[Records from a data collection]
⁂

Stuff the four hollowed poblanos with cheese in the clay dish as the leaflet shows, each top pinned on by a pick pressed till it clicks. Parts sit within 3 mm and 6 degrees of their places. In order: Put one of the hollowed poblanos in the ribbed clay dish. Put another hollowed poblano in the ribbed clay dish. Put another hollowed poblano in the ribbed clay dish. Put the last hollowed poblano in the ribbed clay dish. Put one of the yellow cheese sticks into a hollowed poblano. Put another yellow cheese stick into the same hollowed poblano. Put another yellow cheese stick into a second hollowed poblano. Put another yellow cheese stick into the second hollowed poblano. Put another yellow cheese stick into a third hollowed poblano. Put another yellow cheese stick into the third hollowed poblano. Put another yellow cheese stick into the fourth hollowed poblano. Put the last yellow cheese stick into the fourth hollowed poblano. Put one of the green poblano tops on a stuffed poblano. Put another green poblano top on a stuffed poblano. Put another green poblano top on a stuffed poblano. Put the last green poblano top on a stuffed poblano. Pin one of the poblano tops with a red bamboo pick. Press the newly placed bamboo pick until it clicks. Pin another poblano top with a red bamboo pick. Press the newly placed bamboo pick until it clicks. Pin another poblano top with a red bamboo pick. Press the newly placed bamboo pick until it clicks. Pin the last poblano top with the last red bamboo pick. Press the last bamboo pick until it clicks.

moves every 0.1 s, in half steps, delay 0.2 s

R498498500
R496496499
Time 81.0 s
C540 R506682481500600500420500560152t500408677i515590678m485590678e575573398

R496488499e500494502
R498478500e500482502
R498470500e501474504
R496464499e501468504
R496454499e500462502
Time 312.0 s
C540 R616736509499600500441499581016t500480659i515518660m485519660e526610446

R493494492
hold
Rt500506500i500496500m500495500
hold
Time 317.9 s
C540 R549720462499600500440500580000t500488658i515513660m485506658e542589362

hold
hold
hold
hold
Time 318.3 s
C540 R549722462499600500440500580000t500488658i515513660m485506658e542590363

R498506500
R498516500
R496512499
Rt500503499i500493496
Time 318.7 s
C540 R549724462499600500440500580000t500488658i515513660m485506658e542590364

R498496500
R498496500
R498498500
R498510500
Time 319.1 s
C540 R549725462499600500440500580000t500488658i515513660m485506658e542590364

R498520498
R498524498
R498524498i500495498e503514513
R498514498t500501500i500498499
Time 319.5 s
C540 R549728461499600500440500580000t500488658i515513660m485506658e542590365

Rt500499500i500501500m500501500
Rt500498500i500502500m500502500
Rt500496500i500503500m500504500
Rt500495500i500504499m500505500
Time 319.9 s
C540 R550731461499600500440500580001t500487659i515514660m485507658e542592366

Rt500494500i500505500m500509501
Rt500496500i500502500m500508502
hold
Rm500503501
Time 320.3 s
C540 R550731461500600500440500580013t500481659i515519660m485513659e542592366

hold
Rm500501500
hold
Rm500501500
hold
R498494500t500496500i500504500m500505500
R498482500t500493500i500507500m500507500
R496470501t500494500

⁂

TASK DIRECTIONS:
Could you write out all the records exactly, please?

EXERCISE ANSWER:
Stuff the four hollowed poblanos with cheese in the clay dish as the leaflet shows, each top pinned on by a pick pressed till it clicks. Parts sit within 3 mm and 6 degrees of their places. In order: Put one of the hollowed poblanos in the ribbed clay dish. Put another hollowed poblano in the ribbed clay dish. Put another hollowed poblano in the ribbed clay dish. Put the last hollowed poblano in the ribbed clay dish. Put one of the yellow cheese sticks into a hollowed poblano. Put another yellow cheese stick into the same hollowed poblano. Put another yellow cheese stick into a second hollowed poblano. Put another yellow cheese stick into the second hollowed poblano. Put another yellow cheese stick into a third hollowed poblano. Put another yellow cheese stick into the third hollowed poblano. Put another yellow cheese stick into the fourth hollowed poblano. Put the last yellow cheese stick into the fourth hollowed poblano. Put one of the green poblano tops on a stuffed poblano. Put another green poblano top on a stuffed poblano. Put another green poblano top on a stuffed poblano. Put the last green poblano top on a stuffed poblano. Pin one of the poblano tops with a red bamboo pick. Press the newly placed bamboo pick until it clicks. Pin another poblano top with a red bamboo pick. Press the newly placed bamboo pick until it clicks. Pin another poblano top with a red bamboo pick. Press the newly placed bamboo pick until it clicks. Pin the last poblano top with the last red bamboo pick. Press the last bamboo pick until it clicks.

moves every 0.1 s, in half steps, delay 0.2 s

R498498500
R496496499
Time 81.0 s
C540 R506682481500600500420500560152t500408677i515590678m485590678e575573398

R496488499e500494502
R498478500e500482502
R498470500e501474504
R496464499e501468504
R496454499e500462502
Time 312.0 s
C540 R616736509499600500441499581016t500480659i515518660m485519660e526610446

R493494492
hold
Rt500506500i500496500m500495500
hold
Time 317.9 s
C540 R549720462499600500440500580000t500488658i515513660m485506658e542589362

hold
hold
hold
hold
Time 318.3 s
C540 R549722462499600500440500580000t500488658i515513660m485506658e542590363

R498506500
R498516500
R496512499
Rt500503499i500493496
Time 318.7 s
C540 R549724462499600500440500580000t500488658i515513660m485506658e542590364

R498496500
R498496500
R498498500
R498510500
Time 319.1 s
C540 R549725462499600500440500580000t500488658i515513660m485506658e542590364

R498520498
R498524498
R498524498i500495498e503514513
R498514498t500501500i500498499
Time 319.5 s
C540 R549728461499600500440500580000t500488658i515513660m485506658e542590365

Rt500499500i500501500m500501500
Rt500498500i500502500m500502500
Rt500496500i500503500m500504500
Rt500495500i500504499m500505500
Time 319.9 s
C540 R550731461499600500440500580001t500487659i515514660m485507658e542592366

Rt500494500i500505500m500509501
Rt500496500i500502500m500508502
hold
Rm500503501
Time 320.3 s
C540 R550731461500600500440500580013t500481659i515519660m485513659e542592366

hold
Rm500501500
hold
Rm500501500
hold
R498494500t500496500i500504500m500505500
R498482500t500493500i500507500m500507500
R496470501t500494500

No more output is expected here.